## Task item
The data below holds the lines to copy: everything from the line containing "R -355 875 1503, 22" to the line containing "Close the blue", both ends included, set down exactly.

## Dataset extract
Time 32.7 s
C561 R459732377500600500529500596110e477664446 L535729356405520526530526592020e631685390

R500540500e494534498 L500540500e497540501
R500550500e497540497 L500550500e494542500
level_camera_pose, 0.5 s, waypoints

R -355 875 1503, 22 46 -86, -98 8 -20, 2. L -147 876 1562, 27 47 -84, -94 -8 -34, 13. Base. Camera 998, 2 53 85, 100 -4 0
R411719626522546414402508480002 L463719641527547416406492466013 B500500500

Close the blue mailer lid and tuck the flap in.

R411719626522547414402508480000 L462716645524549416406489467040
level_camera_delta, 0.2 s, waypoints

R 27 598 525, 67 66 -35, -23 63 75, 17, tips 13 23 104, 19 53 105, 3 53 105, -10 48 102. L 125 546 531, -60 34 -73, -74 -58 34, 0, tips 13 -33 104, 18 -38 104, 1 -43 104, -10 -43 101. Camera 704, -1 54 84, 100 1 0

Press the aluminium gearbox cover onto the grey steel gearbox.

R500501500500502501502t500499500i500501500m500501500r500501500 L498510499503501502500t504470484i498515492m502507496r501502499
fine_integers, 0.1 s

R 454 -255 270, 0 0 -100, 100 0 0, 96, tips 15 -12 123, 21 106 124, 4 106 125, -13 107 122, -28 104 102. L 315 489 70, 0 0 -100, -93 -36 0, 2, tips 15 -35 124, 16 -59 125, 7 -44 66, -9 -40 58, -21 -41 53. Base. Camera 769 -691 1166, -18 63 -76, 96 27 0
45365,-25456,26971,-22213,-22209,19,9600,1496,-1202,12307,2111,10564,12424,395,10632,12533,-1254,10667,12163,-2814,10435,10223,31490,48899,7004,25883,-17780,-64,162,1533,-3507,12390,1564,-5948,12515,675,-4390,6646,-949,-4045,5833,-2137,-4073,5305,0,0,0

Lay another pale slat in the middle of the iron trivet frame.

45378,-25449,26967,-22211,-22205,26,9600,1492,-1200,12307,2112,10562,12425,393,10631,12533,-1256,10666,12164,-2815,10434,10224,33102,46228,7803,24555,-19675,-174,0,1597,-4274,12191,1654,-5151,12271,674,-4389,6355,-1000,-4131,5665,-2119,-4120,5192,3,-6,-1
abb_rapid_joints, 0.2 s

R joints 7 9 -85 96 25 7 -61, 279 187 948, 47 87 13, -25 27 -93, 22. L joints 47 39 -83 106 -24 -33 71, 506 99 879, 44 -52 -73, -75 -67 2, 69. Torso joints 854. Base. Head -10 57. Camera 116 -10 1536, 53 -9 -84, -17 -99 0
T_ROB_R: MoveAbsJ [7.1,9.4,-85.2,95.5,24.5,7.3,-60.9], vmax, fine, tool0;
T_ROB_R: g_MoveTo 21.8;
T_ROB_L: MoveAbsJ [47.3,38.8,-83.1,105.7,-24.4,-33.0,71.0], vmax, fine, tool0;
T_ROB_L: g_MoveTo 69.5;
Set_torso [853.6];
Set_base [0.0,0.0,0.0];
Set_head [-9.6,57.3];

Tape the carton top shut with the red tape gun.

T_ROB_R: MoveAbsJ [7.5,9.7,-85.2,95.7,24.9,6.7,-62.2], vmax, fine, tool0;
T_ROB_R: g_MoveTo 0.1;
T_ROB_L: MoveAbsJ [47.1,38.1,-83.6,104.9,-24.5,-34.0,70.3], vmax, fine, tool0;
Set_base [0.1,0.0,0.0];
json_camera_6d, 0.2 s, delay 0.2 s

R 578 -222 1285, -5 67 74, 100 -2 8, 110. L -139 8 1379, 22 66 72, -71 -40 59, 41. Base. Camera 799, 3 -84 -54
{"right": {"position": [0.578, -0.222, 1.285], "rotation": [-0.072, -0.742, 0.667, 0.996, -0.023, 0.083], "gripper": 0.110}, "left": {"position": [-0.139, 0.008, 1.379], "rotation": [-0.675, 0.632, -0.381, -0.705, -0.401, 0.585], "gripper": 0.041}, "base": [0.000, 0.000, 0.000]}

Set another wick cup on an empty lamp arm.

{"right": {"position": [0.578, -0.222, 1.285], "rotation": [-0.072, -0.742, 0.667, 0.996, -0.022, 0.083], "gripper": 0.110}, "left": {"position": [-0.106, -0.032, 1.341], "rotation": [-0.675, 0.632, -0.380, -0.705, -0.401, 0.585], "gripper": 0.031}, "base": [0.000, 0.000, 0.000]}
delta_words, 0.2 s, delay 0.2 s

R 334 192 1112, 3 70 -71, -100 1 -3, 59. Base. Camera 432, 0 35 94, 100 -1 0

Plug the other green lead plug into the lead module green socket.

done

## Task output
R -355 875 1503, 22 46 -86, -98 8 -20, 2. L -147 876 1562, 27 47 -84, -94 -8 -34, 13. Base. Camera 998, 2 53 85, 100 -4 0
R411719626522546414402508480002 L463719641527547416406492466013 B500500500

Close the blue mailer lid and tuck the flap in.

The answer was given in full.